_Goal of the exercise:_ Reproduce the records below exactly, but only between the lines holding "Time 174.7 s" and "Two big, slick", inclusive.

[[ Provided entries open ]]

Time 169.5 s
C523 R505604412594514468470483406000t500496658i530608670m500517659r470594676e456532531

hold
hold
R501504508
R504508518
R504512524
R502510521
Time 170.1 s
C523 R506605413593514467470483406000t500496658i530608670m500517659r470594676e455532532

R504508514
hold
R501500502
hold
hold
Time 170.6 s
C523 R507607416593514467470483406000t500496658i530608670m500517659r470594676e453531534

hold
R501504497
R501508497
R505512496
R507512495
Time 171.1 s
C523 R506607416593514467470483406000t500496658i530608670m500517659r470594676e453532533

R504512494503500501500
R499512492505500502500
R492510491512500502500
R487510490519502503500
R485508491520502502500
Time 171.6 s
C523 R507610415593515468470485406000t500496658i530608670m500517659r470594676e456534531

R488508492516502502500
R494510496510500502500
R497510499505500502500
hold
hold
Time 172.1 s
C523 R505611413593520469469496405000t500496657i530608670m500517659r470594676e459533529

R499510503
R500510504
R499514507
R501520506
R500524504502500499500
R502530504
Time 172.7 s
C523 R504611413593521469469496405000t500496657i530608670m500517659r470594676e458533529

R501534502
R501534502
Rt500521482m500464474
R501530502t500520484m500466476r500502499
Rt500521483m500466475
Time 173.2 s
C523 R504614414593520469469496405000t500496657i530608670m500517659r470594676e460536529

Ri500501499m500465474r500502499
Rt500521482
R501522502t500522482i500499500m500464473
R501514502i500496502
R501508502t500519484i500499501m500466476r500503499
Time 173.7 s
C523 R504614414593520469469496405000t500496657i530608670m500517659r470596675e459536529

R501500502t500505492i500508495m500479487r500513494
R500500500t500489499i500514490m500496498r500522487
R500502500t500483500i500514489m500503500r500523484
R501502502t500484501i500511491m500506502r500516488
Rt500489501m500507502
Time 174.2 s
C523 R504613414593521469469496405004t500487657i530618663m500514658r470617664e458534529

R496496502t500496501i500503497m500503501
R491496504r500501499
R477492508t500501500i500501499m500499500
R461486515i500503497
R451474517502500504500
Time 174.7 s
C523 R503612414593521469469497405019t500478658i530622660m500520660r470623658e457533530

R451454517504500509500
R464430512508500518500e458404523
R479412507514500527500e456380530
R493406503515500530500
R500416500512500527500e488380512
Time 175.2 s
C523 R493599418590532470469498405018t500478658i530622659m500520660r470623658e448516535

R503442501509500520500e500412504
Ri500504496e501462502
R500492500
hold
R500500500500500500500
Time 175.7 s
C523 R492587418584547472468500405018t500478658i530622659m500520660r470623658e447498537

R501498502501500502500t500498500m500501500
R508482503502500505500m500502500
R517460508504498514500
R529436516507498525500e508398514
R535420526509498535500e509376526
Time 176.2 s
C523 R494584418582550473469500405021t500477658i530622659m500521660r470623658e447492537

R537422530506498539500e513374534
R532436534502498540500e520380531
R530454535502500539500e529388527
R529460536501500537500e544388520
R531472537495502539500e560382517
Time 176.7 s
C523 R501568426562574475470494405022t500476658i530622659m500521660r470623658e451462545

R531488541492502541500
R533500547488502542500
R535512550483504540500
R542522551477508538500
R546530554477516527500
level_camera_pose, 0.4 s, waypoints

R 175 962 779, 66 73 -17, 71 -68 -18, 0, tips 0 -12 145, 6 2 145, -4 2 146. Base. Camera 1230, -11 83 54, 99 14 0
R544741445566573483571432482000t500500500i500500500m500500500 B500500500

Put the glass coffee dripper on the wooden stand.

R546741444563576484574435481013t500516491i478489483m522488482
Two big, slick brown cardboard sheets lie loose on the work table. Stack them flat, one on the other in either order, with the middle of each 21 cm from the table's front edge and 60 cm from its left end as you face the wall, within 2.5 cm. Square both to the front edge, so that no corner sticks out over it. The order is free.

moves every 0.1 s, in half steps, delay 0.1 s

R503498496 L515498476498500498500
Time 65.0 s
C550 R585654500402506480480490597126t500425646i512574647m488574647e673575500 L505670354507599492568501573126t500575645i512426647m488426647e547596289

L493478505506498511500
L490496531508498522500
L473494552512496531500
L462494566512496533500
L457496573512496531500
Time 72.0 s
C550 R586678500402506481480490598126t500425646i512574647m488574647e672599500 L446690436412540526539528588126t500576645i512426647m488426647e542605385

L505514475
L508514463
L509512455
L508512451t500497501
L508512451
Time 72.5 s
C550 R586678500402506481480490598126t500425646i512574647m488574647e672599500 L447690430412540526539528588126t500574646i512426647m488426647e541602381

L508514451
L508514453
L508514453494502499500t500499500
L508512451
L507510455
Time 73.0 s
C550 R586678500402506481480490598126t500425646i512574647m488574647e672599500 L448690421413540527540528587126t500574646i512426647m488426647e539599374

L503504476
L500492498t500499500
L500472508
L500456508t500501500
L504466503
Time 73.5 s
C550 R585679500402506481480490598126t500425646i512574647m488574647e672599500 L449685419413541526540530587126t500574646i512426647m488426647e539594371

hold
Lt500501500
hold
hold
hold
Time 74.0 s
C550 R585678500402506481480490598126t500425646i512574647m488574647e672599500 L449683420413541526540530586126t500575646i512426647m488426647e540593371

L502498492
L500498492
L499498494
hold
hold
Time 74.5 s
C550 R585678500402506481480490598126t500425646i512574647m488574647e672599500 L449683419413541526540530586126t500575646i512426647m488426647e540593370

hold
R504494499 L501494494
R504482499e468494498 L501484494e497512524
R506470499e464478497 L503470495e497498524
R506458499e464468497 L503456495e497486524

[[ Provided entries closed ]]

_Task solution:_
Time 174.7 s
C523 R503612414593521469469497405019t500478658i530622660m500520660r470623658e457533530

R451454517504500509500
R464430512508500518500e458404523
R479412507514500527500e456380530
R493406503515500530500
R500416500512500527500e488380512
Time 175.2 s
C523 R493599418590532470469498405018t500478658i530622659m500520660r470623658e448516535

R503442501509500520500e500412504
Ri500504496e501462502
R500492500
hold
R500500500500500500500
Time 175.7 s
C523 R492587418584547472468500405018t500478658i530622659m500520660r470623658e447498537

R501498502501500502500t500498500m500501500
R508482503502500505500m500502500
R517460508504498514500
R529436516507498525500e508398514
R535420526509498535500e509376526
Time 176.2 s
C523 R494584418582550473469500405021t500477658i530622659m500521660r470623658e447492537

R537422530506498539500e513374534
R532436534502498540500e520380531
R530454535502500539500e529388527
R529460536501500537500e544388520
R531472537495502539500e560382517
Time 176.7 s
C523 R501568426562574475470494405022t500476658i530622659m500521660r470623658e451462545

R531488541492502541500
R533500547488502542500
R535512550483504540500
R542522551477508538500
R546530554477516527500
level_camera_pose, 0.4 s, waypoints

R 175 962 779, 66 73 -17, 71 -68 -18, 0, tips 0 -12 145, 6 2 145, -4 2 146. Base. Camera 1230, -11 83 54, 99 14 0
R544741445566573483571432482000t500500500i500500500m500500500 B500500500

Put the glass coffee dripper on the wooden stand.

R546741444563576484574435481013t500516491i478489483m522488482
Two big, slick brown cardboard sheets lie loose on the work table. Stack them flat, one on the other in either order, with the middle of each 21 cm from the table's front edge and 60 cm from its left end as you face the wall, within 2.5 cm. Square both to the front edge, so that no corner sticks out over it. The order is free.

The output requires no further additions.